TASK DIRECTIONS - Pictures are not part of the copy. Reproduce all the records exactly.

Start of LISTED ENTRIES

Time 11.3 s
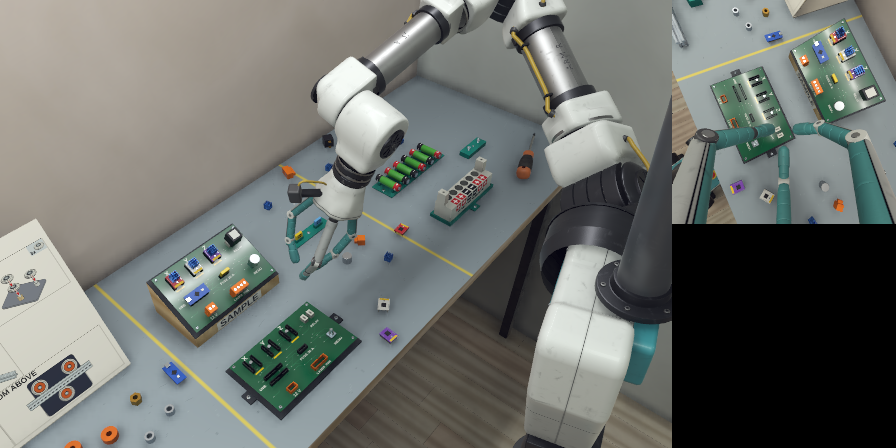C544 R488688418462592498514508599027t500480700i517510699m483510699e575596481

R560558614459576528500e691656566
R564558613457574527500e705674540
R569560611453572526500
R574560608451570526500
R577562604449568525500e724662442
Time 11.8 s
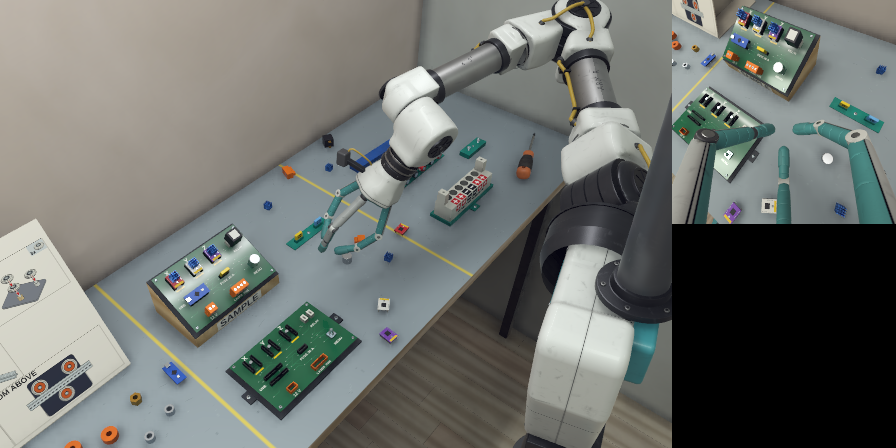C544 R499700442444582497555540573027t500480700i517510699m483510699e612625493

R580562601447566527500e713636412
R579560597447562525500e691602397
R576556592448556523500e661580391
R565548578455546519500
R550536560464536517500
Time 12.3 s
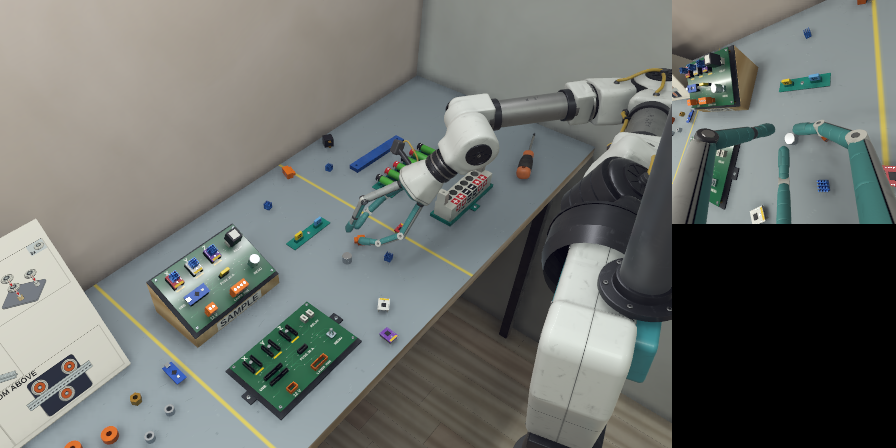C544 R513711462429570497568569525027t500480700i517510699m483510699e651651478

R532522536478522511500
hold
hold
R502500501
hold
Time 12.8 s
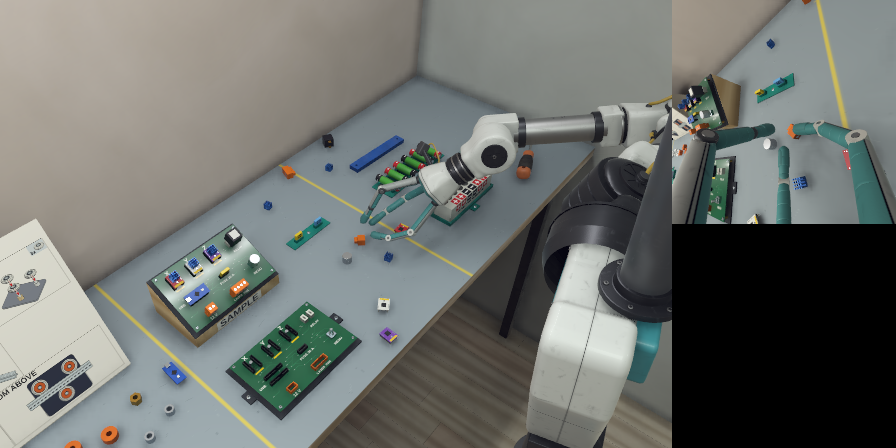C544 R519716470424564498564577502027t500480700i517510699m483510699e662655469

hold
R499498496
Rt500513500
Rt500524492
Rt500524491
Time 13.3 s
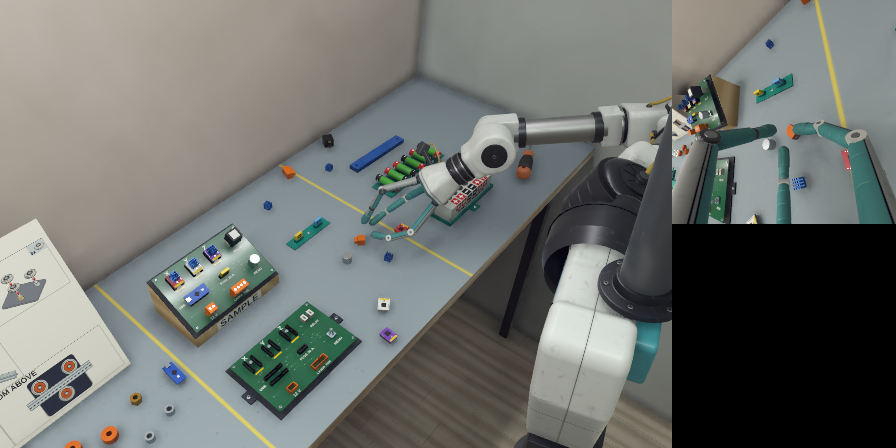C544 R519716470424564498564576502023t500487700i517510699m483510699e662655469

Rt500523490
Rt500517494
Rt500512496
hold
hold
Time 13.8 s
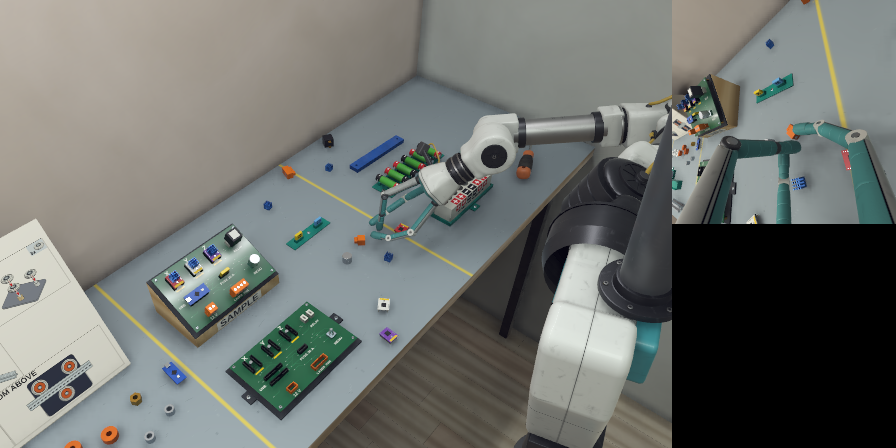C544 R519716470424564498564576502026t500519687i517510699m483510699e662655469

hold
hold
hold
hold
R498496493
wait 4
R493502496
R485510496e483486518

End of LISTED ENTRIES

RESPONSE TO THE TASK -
Time 11.3 s
C544 R488688418462592498514508599027t500480700i517510699m483510699e575596481

R560558614459576528500e691656566
R564558613457574527500e705674540
R569560611453572526500
R574560608451570526500
R577562604449568525500e724662442
Time 11.8 s
C544 R499700442444582497555540573027t500480700i517510699m483510699e612625493

R580562601447566527500e713636412
R579560597447562525500e691602397
R576556592448556523500e661580391
R565548578455546519500
R550536560464536517500
Time 12.3 s
C544 R513711462429570497568569525027t500480700i517510699m483510699e651651478

R532522536478522511500
hold
hold
R502500501
hold
Time 12.8 s
C544 R519716470424564498564577502027t500480700i517510699m483510699e662655469

hold
R499498496
Rt500513500
Rt500524492
Rt500524491
Time 13.3 s
C544 R519716470424564498564576502023t500487700i517510699m483510699e662655469

Rt500523490
Rt500517494
Rt500512496
hold
hold
Time 13.8 s
C544 R519716470424564498564576502026t500519687i517510699m483510699e662655469

hold
hold
hold
hold
R498496493
wait 4
R493502496
R485510496e483486518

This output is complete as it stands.